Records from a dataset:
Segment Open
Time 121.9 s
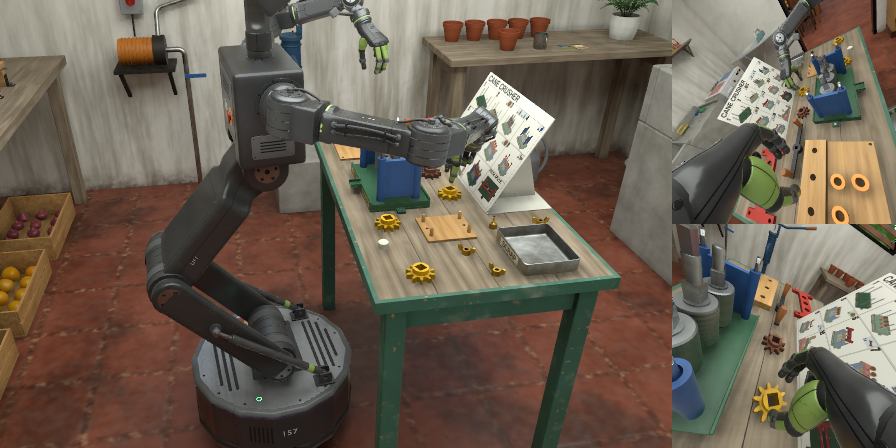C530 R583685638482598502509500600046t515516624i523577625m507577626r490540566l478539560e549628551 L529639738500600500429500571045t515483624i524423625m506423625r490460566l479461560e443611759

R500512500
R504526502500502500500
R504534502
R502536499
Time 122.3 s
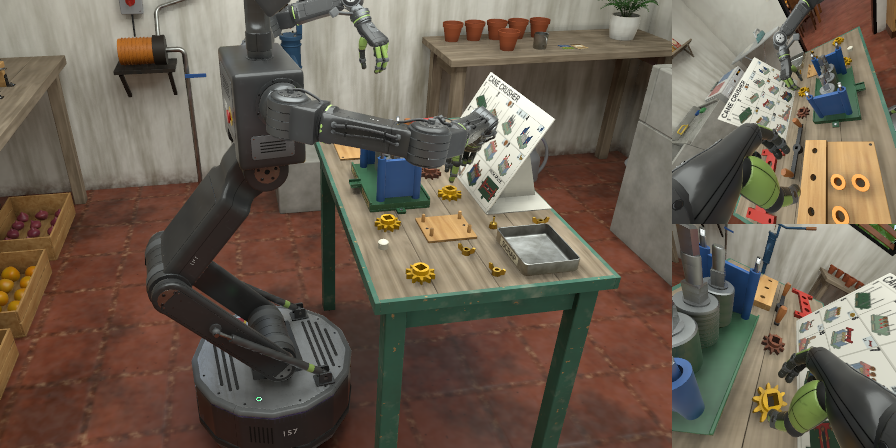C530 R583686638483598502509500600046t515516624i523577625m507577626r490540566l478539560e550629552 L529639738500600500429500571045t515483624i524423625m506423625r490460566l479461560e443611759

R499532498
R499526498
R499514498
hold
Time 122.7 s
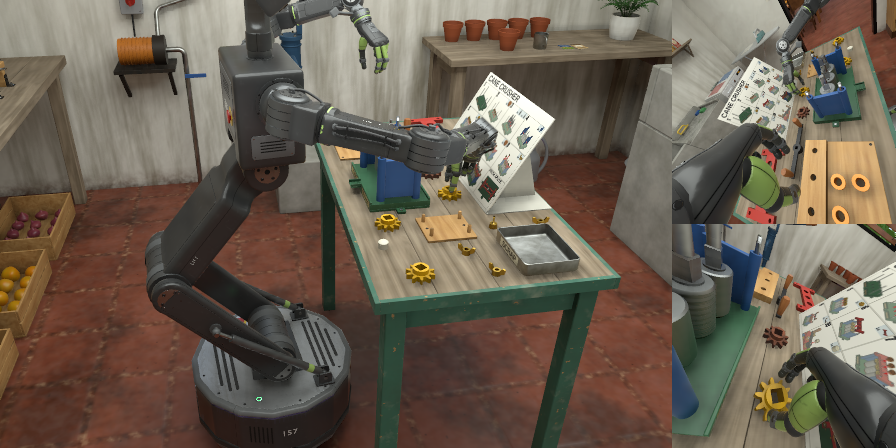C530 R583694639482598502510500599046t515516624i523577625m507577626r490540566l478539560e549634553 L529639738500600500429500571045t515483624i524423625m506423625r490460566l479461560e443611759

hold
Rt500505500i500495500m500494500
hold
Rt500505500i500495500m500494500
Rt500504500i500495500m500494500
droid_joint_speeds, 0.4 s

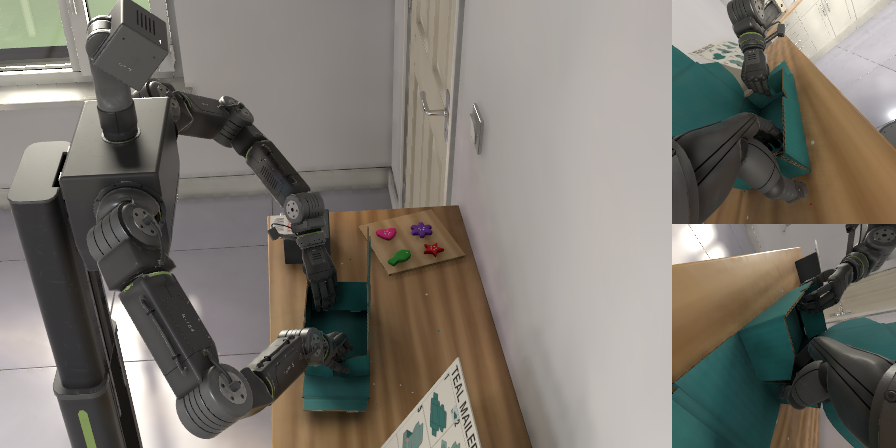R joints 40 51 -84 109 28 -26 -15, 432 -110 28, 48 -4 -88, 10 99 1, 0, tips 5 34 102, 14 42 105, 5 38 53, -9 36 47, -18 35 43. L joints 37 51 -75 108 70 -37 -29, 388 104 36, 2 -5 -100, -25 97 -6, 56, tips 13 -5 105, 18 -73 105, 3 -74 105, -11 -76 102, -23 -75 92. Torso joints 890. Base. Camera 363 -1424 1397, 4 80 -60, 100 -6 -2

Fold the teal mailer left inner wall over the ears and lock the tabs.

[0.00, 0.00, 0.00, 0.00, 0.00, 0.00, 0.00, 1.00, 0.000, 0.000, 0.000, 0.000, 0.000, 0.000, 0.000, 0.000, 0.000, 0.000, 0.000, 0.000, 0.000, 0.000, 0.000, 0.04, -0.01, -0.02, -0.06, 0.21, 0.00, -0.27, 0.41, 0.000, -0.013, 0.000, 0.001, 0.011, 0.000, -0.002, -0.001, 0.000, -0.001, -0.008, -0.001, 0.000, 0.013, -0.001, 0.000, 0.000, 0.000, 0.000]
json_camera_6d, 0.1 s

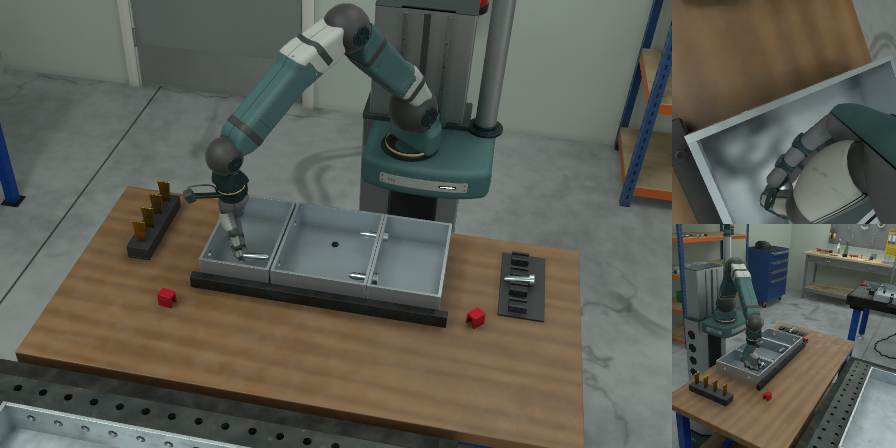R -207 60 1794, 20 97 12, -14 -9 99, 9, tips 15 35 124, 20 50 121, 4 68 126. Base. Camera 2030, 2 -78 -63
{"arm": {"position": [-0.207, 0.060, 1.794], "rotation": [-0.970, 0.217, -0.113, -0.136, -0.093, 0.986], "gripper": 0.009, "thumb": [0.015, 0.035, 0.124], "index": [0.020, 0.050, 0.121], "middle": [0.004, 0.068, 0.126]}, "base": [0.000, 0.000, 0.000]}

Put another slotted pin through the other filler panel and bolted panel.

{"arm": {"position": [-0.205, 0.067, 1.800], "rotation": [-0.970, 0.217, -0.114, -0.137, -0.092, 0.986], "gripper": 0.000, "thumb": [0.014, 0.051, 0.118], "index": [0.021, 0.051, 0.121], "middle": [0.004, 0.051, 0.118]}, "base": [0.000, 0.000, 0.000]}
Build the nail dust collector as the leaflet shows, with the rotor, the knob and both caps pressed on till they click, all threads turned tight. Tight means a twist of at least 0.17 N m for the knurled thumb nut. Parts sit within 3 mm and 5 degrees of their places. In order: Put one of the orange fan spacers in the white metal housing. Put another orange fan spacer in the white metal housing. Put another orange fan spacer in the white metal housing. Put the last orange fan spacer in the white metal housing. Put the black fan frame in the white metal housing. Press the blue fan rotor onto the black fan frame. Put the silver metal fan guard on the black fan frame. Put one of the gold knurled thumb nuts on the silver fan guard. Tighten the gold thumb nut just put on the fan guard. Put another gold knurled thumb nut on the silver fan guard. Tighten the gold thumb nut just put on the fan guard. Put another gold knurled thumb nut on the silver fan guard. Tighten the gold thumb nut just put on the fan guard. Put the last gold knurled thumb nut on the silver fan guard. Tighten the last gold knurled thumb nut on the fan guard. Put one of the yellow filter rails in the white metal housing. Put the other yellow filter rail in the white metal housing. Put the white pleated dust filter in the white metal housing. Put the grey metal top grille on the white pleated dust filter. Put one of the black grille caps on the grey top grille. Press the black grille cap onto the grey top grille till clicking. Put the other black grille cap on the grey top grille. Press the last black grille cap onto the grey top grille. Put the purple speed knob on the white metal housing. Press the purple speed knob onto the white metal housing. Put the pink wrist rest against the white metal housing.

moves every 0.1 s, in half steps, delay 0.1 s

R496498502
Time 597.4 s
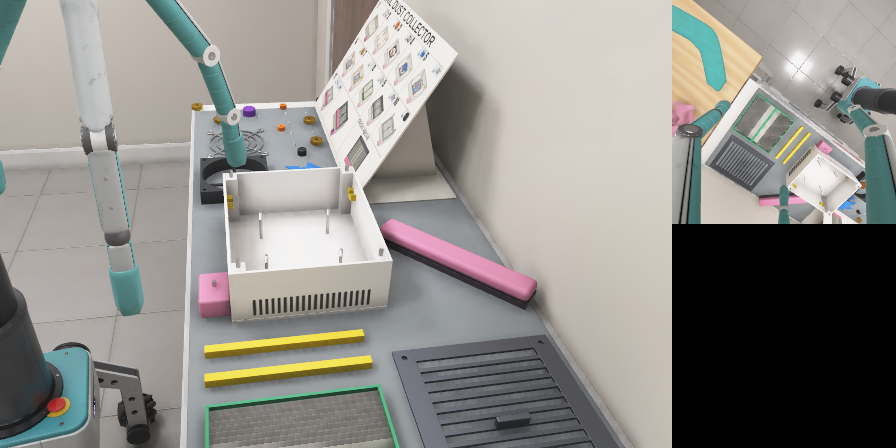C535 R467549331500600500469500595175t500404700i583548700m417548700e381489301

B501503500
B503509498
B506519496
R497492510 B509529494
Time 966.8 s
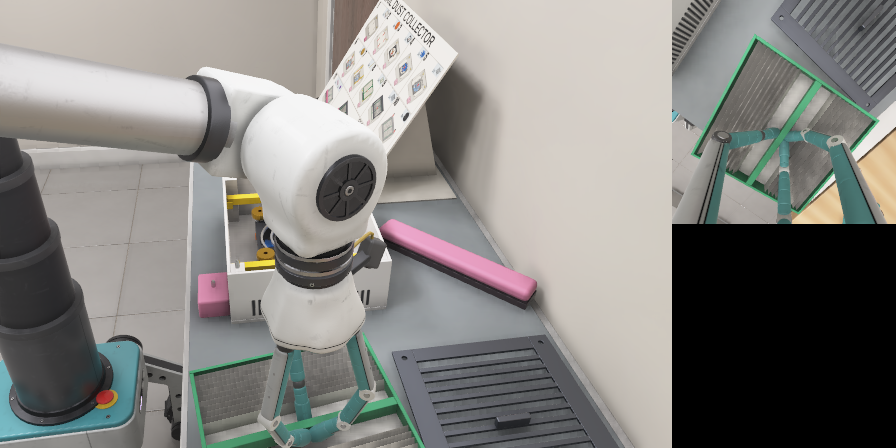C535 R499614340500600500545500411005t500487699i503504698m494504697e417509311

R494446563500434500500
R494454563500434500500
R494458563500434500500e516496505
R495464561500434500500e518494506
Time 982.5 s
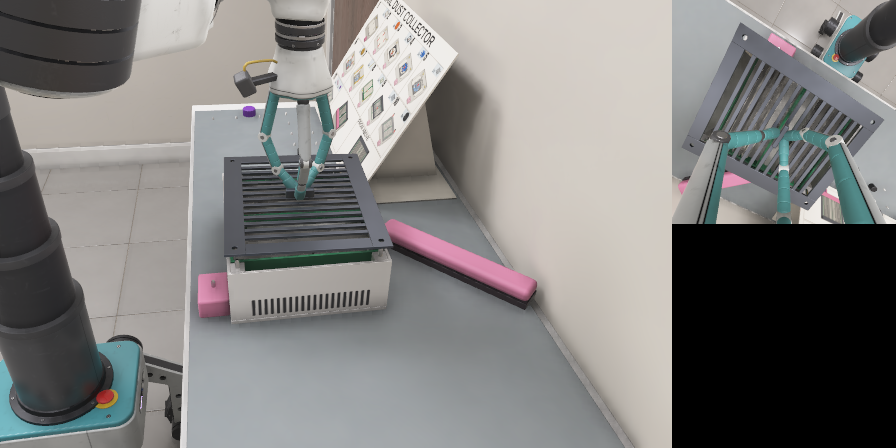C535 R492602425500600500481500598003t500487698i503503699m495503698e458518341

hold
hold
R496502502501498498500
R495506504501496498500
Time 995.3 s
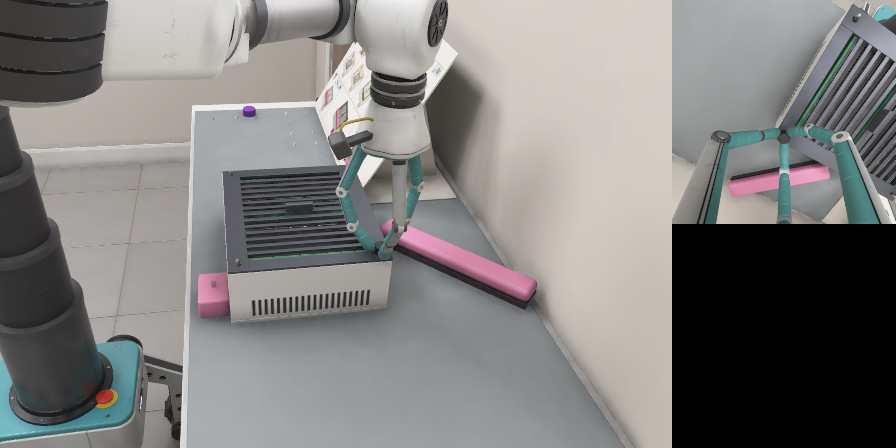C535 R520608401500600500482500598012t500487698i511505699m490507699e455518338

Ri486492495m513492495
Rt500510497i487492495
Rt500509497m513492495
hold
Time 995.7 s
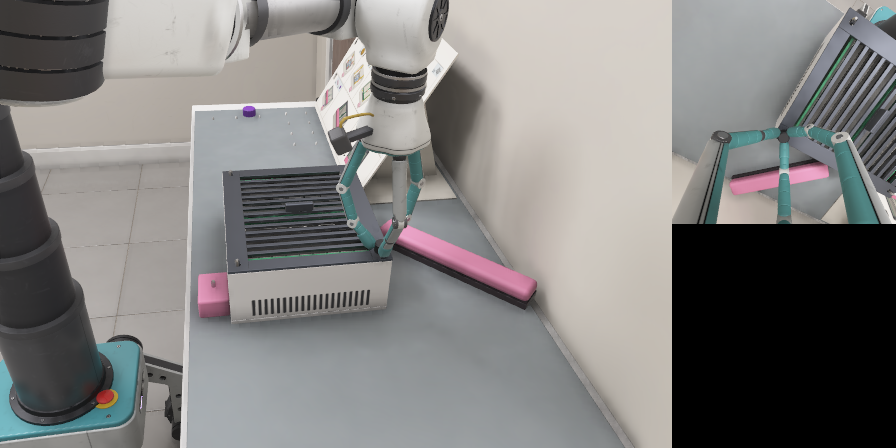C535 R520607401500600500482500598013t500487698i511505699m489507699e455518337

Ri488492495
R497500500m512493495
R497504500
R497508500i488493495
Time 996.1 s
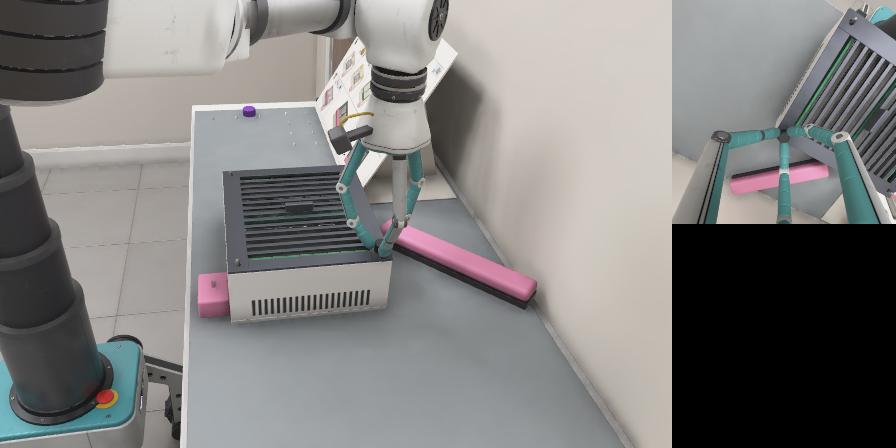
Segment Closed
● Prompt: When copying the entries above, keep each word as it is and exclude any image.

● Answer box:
Time 121.9 s
C530 R583685638482598502509500600046t515516624i523577625m507577626r490540566l478539560e549628551 L529639738500600500429500571045t515483624i524423625m506423625r490460566l479461560e443611759

R500512500
R504526502500502500500
R504534502
R502536499
Time 122.3 s
C530 R583686638483598502509500600046t515516624i523577625m507577626r490540566l478539560e550629552 L529639738500600500429500571045t515483624i524423625m506423625r490460566l479461560e443611759

R499532498
R499526498
R499514498
hold
Time 122.7 s
C530 R583694639482598502510500599046t515516624i523577625m507577626r490540566l478539560e549634553 L529639738500600500429500571045t515483624i524423625m506423625r490460566l479461560e443611759

hold
Rt500505500i500495500m500494500
hold
Rt500505500i500495500m500494500
Rt500504500i500495500m500494500
droid_joint_speeds, 0.4 s

R joints 40 51 -84 109 28 -26 -15, 432 -110 28, 48 -4 -88, 10 99 1, 0, tips 5 34 102, 14 42 105, 5 38 53, -9 36 47, -18 35 43. L joints 37 51 -75 108 70 -37 -29, 388 104 36, 2 -5 -100, -25 97 -6, 56, tips 13 -5 105, 18 -73 105, 3 -74 105, -11 -76 102, -23 -75 92. Torso joints 890. Base. Camera 363 -1424 1397, 4 80 -60, 100 -6 -2

Fold the teal mailer left inner wall over the ears and lock the tabs.

[0.00, 0.00, 0.00, 0.00, 0.00, 0.00, 0.00, 1.00, 0.000, 0.000, 0.000, 0.000, 0.000, 0.000, 0.000, 0.000, 0.000, 0.000, 0.000, 0.000, 0.000, 0.000, 0.000, 0.04, -0.01, -0.02, -0.06, 0.21, 0.00, -0.27, 0.41, 0.000, -0.013, 0.000, 0.001, 0.011, 0.000, -0.002, -0.001, 0.000, -0.001, -0.008, -0.001, 0.000, 0.013, -0.001, 0.000, 0.000, 0.000, 0.000]
json_camera_6d, 0.1 s

R -207 60 1794, 20 97 12, -14 -9 99, 9, tips 15 35 124, 20 50 121, 4 68 126. Base. Camera 2030, 2 -78 -63
{"arm": {"position": [-0.207, 0.060, 1.794], "rotation": [-0.970, 0.217, -0.113, -0.136, -0.093, 0.986], "gripper": 0.009, "thumb": [0.015, 0.035, 0.124], "index": [0.020, 0.050, 0.121], "middle": [0.004, 0.068, 0.126]}, "base": [0.000, 0.000, 0.000]}

Put another slotted pin through the other filler panel and bolted panel.

{"arm": {"position": [-0.205, 0.067, 1.800], "rotation": [-0.970, 0.217, -0.114, -0.137, -0.092, 0.986], "gripper": 0.000, "thumb": [0.014, 0.051, 0.118], "index": [0.021, 0.051, 0.121], "middle": [0.004, 0.051, 0.118]}, "base": [0.000, 0.000, 0.000]}
Build the nail dust collector as the leaflet shows, with the rotor, the knob and both caps pressed on till they click, all threads turned tight. Tight means a twist of at least 0.17 N m for the knurled thumb nut. Parts sit within 3 mm and 5 degrees of their places. In order: Put one of the orange fan spacers in the white metal housing. Put another orange fan spacer in the white metal housing. Put another orange fan spacer in the white metal housing. Put the last orange fan spacer in the white metal housing. Put the black fan frame in the white metal housing. Press the blue fan rotor onto the black fan frame. Put the silver metal fan guard on the black fan frame. Put one of the gold knurled thumb nuts on the silver fan guard. Tighten the gold thumb nut just put on the fan guard. Put another gold knurled thumb nut on the silver fan guard. Tighten the gold thumb nut just put on the fan guard. Put another gold knurled thumb nut on the silver fan guard. Tighten the gold thumb nut just put on the fan guard. Put the last gold knurled thumb nut on the silver fan guard. Tighten the last gold knurled thumb nut on the fan guard. Put one of the yellow filter rails in the white metal housing. Put the other yellow filter rail in the white metal housing. Put the white pleated dust filter in the white metal housing. Put the grey metal top grille on the white pleated dust filter. Put one of the black grille caps on the grey top grille. Press the black grille cap onto the grey top grille till clicking. Put the other black grille cap on the grey top grille. Press the last black grille cap onto the grey top grille. Put the purple speed knob on the white metal housing. Press the purple speed knob onto the white metal housing. Put the pink wrist rest against the white metal housing.

moves every 0.1 s, in half steps, delay 0.1 s

R496498502
Time 597.4 s
C535 R467549331500600500469500595175t500404700i583548700m417548700e381489301

B501503500
B503509498
B506519496
R497492510 B509529494
Time 966.8 s
C535 R499614340500600500545500411005t500487699i503504698m494504697e417509311

R494446563500434500500
R494454563500434500500
R494458563500434500500e516496505
R495464561500434500500e518494506
Time 982.5 s
C535 R492602425500600500481500598003t500487698i503503699m495503698e458518341

hold
hold
R496502502501498498500
R495506504501496498500
Time 995.3 s
C535 R520608401500600500482500598012t500487698i511505699m490507699e455518338

Ri486492495m513492495
Rt500510497i487492495
Rt500509497m513492495
hold
Time 995.7 s
C535 R520607401500600500482500598013t500487698i511505699m489507699e455518337

Ri488492495
R497500500m512493495
R497504500
R497508500i488493495
Time 996.1 s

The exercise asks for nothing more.